Guest Column | June 15, 2026

Biomaterials In Ophthalmology Are Reshaping Ocular Drug Delivery

By Jordana Andrade Santos, Ph.D.

Close up of eye-GettyImages-948475794

Ophthalmic therapeutics sit at an inflection point. Conventional treatments — eye drops, intravitreal injections, and donor-tissue transplantation — continue to dominate clinical practice despite well-documented shortcomings: bioavailability below 5% for topical formulations, monthly intravitreal injection burden for anti-VEGF therapies, donor cornea shortages, and patient adherence collapse in chronic conditions like glaucoma.1,2 With over 1 billion people worldwide living with preventable or unaddressed vision impairment, the gap between standard-of-care performance and patient need is widening.1

Biomaterial-enabled devices, from biodegradable intravitreal implants and drug-eluting punctal plugs to bioengineered corneal scaffolds and nanocarrier platforms, are translating from bench to clinic at an accelerating pace.2,3 For pharmaceutical developers, CDMOs, and translational scientists, this shift is not merely academic. It is reshaping product life cycle strategy, regulatory pathways, and the competitive landscape for posterior- and anterior-segment therapeutics.

This article examines what the recent literature reveals about biomaterial classes in clinical and preclinical development, the operational and regulatory bottlenecks slowing translation, and where industry investment should focus over the next five years.

Why Ocular Biomaterials Matter Now

The eye is, paradoxically, both an ideal and a hostile environment for drug delivery. The blood-retina barrier limits systemic exposure and its relative immune privilege, particularly in the anterior chamber, allows foreign biomaterials to be tolerated more readily than in most organs. Yet that same anatomy creates formidable pharmacokinetic obstacles: precorneal tear turnover, the multilayered corneal epithelium, the blood-aqueous and blood-retina barriers, and rapid vitreal clearance collectively reduce ocular bioavailability of topically applied drugs to a fraction of the administered dose.2

The clinical consequences are well-rehearsed.
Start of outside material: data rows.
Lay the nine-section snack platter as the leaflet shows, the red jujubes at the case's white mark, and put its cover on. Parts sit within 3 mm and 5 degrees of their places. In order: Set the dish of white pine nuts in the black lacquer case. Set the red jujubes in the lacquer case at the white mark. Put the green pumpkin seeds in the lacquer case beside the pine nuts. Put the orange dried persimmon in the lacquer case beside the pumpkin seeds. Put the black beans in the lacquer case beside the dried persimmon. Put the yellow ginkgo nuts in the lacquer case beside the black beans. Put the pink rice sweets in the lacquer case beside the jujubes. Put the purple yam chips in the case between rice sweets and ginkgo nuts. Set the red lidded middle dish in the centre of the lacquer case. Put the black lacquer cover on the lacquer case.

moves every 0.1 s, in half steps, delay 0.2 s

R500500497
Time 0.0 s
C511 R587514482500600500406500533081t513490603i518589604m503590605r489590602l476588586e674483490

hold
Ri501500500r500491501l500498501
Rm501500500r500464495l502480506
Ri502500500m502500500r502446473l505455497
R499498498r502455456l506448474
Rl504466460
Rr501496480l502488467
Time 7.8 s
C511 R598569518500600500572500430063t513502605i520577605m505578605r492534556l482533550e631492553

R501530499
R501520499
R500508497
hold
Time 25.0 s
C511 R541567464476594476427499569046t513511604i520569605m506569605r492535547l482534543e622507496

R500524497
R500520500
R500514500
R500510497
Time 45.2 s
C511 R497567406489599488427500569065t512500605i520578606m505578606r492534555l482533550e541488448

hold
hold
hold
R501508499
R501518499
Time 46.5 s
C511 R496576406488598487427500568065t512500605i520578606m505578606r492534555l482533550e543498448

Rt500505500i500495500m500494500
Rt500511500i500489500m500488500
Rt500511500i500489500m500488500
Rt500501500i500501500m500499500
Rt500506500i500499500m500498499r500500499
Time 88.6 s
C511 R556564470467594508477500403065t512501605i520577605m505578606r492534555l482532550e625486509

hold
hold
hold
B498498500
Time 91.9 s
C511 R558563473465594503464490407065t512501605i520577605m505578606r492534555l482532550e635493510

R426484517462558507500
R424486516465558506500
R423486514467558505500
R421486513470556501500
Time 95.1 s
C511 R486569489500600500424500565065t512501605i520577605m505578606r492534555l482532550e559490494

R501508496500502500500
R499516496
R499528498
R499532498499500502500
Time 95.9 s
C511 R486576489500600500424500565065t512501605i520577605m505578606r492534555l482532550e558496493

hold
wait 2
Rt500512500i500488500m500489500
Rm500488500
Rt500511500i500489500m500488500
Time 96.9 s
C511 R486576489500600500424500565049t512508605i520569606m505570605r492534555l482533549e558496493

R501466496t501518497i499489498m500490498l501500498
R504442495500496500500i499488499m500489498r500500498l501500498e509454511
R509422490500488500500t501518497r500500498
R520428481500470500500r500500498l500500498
Anti-VEGF therapy for neovascular age-related macular degeneration (AMD) and diabetic macular edema (DME) requires frequent intravitreal injections, historically as many as 13 per year, with attendant risks of endophthalmitis, retinal detachment, and hemorrhage.2 Glaucoma management depends on topical regimens with documented adherence rates that collapse in elderly populations. Corneal blindness, which accounts for roughly 12% of global blindness cases, remains constrained by donor tissue availability and graft rejection risk.3,4

Biomaterials address these failure modes by acting as drug reservoirs, structural scaffolds, regenerative templates, or combinations thereof. The commercial signal is unambiguous: FDA approvals for Ozurdex (dexamethasone PLGA implant), Iluvien (fluocinolone acetonide non-biodegradable implant), Durysta (bimatoprost biodegradable intracameral implant), and Susvimo/Port Delivery System (refillable ranibizumab reservoir) have established biomaterial-enabled devices as a legitimate and reimbursable therapeutic category.3

The Biomaterial Toolbox: What Industry Developers Are Working With

The current development pipeline draws on three broad biomaterial classes, each with distinct CMC, regulatory, and scalability profiles.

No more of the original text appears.